Venezuela es uno de los países donde desnutrición alcanzo el 57% a menores de 5 años que sufre esta enfermedad en algún grado. Padres ni siquiera pueden comprar una lata de leche, pues vale casi cuatro salarios mínimos.

Con sus zapatos agujereados, Yemilay Olivar caminó 14 km hasta el hospital con su bebé desnutrida agonizando: los niños hambrientos son el rostro más desgarrador de la crisis venezolana, en medio de la polémica por la ayuda humanitaria.

A sus dos meses, Rosmilay, la menor de siete hijos, debería pesar unos 5 kilos, pero apenas llega a 2,5, 200 gramos menos que al nacer. Su piel adherida al hueso dificultó el tratamiento intravenoso en el hospital pediátrico Los Samanes, en Maracay, a unos 100 km de Caracas.

“No le hallaban la vena”, contó Yemilay, de mirada triste y piel opaca.

Huníades Urbina, presidente de la Sociedad de Pediatría, afirma que el “78% de la población infantil venezolana está en riesgo de algún tipo de desnutrición”, antes por la escasez de alimentos y ahora por la voraz hiperinflación.

Una lata de leche para recién nacidos cuesta el equivalente a 21 dólares.
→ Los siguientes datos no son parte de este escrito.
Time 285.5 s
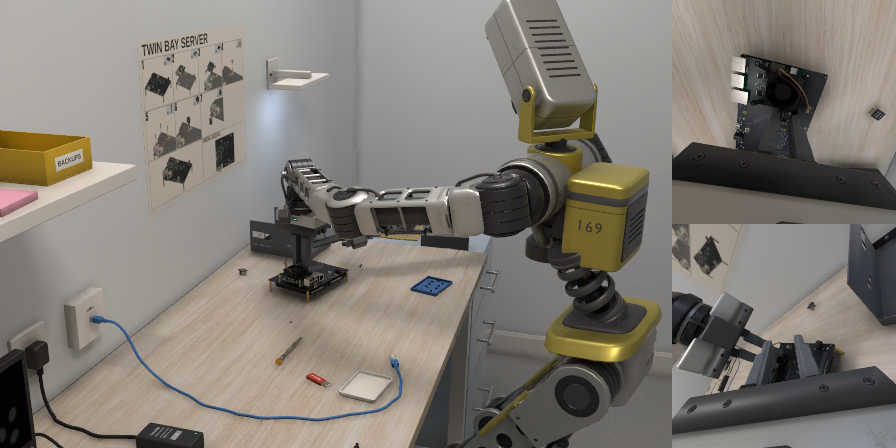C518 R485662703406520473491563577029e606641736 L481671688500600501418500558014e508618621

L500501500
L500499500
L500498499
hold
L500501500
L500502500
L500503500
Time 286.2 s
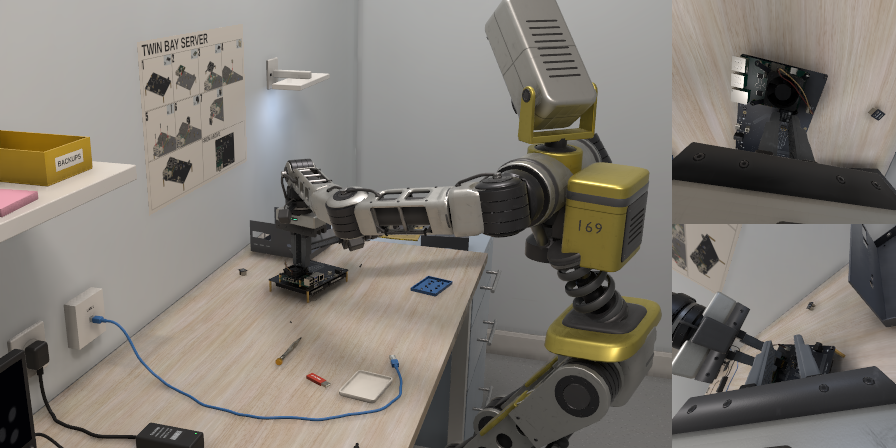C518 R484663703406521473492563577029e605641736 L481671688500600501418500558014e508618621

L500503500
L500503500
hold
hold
Elder, una pediatra con 32 años de ejercicio, no recuerda una precariedad semejante. “Los niños vienen el hospital con los huesitos forrados en piel, me quedo espantada”, dijo.

Abrazando a su bebita, Yemilay, de 29 años, contó avergonzada que pasó su embarazo comiendo arroz o granos regalados. Asistió a la consulta de médicos cubanos, en un programa del gobierno, pero no le daban “nada de vitaminas”.

Su drama, como el de muchos otros, está ahora en el centro del pulso entre el opositor Juan Guaidó, reconocido como presidente interino por medio centenar de países, y el mandatario socialista Nicolás Maduro.

Para Guaidó, es urgente que ingresen medicinas y alimentos estadounidenses almacenados en Colombia. Pero Maduro lo rechaza alegando que es el inicio de una intervención militar.